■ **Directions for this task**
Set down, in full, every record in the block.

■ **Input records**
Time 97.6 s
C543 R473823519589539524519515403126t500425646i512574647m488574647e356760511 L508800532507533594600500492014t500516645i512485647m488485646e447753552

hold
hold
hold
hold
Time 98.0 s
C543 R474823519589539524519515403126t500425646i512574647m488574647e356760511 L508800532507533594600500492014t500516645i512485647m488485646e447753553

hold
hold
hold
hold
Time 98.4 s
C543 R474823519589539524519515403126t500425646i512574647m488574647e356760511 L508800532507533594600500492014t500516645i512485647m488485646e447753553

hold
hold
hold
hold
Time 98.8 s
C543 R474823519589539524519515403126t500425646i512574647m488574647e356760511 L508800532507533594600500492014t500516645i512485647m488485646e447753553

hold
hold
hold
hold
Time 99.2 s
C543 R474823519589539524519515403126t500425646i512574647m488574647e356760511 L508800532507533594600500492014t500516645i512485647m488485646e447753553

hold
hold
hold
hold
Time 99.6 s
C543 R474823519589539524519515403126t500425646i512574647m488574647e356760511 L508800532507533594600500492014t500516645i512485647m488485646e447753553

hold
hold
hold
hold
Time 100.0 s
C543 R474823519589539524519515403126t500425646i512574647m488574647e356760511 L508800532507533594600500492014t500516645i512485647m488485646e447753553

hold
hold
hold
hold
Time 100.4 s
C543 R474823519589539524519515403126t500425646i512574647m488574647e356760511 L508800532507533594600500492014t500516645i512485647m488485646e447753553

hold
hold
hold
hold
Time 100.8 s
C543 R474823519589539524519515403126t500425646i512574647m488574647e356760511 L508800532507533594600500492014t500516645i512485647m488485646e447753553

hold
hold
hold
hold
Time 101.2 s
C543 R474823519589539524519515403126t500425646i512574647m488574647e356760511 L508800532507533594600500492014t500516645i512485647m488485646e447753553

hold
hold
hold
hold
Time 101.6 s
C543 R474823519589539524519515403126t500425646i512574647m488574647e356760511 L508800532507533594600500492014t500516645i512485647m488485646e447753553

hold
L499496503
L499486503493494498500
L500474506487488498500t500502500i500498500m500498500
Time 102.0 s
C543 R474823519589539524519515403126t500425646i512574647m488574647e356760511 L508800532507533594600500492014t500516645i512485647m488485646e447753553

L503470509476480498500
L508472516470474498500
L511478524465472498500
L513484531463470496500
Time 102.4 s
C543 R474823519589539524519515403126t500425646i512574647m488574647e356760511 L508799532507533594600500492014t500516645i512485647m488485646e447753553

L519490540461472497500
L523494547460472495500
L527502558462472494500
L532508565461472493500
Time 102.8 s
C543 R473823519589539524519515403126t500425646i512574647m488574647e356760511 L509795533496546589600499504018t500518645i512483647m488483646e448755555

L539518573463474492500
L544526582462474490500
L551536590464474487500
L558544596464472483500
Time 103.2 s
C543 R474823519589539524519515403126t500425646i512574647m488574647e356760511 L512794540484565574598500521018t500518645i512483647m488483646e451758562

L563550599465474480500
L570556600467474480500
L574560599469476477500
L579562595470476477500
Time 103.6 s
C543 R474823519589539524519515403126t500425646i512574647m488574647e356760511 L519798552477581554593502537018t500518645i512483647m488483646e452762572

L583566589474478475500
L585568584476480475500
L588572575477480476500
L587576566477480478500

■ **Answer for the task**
Time 97.6 s
C543 R473823519589539524519515403126t500425646i512574647m488574647e356760511 L508800532507533594600500492014t500516645i512485647m488485646e447753552

hold
hold
hold
hold
Time 98.0 s
C543 R474823519589539524519515403126t500425646i512574647m488574647e356760511 L508800532507533594600500492014t500516645i512485647m488485646e447753553

hold
hold
hold
hold
Time 98.4 s
C543 R474823519589539524519515403126t500425646i512574647m488574647e356760511 L508800532507533594600500492014t500516645i512485647m488485646e447753553

hold
hold
hold
hold
Time 98.8 s
C543 R474823519589539524519515403126t500425646i512574647m488574647e356760511 L508800532507533594600500492014t500516645i512485647m488485646e447753553

hold
hold
hold
hold
Time 99.2 s
C543 R474823519589539524519515403126t500425646i512574647m488574647e356760511 L508800532507533594600500492014t500516645i512485647m488485646e447753553

hold
hold
hold
hold
Time 99.6 s
C543 R474823519589539524519515403126t500425646i512574647m488574647e356760511 L508800532507533594600500492014t500516645i512485647m488485646e447753553

hold
hold
hold
hold
Time 100.0 s
C543 R474823519589539524519515403126t500425646i512574647m488574647e356760511 L508800532507533594600500492014t500516645i512485647m488485646e447753553

hold
hold
hold
hold
Time 100.4 s
C543 R474823519589539524519515403126t500425646i512574647m488574647e356760511 L508800532507533594600500492014t500516645i512485647m488485646e447753553

hold
hold
hold
hold
Time 100.8 s
C543 R474823519589539524519515403126t500425646i512574647m488574647e356760511 L508800532507533594600500492014t500516645i512485647m488485646e447753553

hold
hold
hold
hold
Time 101.2 s
C543 R474823519589539524519515403126t500425646i512574647m488574647e356760511 L508800532507533594600500492014t500516645i512485647m488485646e447753553

hold
hold
hold
hold
Time 101.6 s
C543 R474823519589539524519515403126t500425646i512574647m488574647e356760511 L508800532507533594600500492014t500516645i512485647m488485646e447753553

hold
L499496503
L499486503493494498500
L500474506487488498500t500502500i500498500m500498500
Time 102.0 s
C543 R474823519589539524519515403126t500425646i512574647m488574647e356760511 L508800532507533594600500492014t500516645i512485647m488485646e447753553

L503470509476480498500
L508472516470474498500
L511478524465472498500
L513484531463470496500
Time 102.4 s
C543 R474823519589539524519515403126t500425646i512574647m488574647e356760511 L508799532507533594600500492014t500516645i512485647m488485646e447753553

L519490540461472497500
L523494547460472495500
L527502558462472494500
L532508565461472493500
Time 102.8 s
C543 R473823519589539524519515403126t500425646i512574647m488574647e356760511 L509795533496546589600499504018t500518645i512483647m488483646e448755555

L539518573463474492500
L544526582462474490500
L551536590464474487500
L558544596464472483500
Time 103.2 s
C543 R474823519589539524519515403126t500425646i512574647m488574647e356760511 L512794540484565574598500521018t500518645i512483647m488483646e451758562

L563550599465474480500
L570556600467474480500
L574560599469476477500
L579562595470476477500
Time 103.6 s
C543 R474823519589539524519515403126t500425646i512574647m488574647e356760511 L519798552477581554593502537018t500518645i512483647m488483646e452762572

L583566589474478475500
L585568584476480475500
L588572575477480476500
L587576566477480478500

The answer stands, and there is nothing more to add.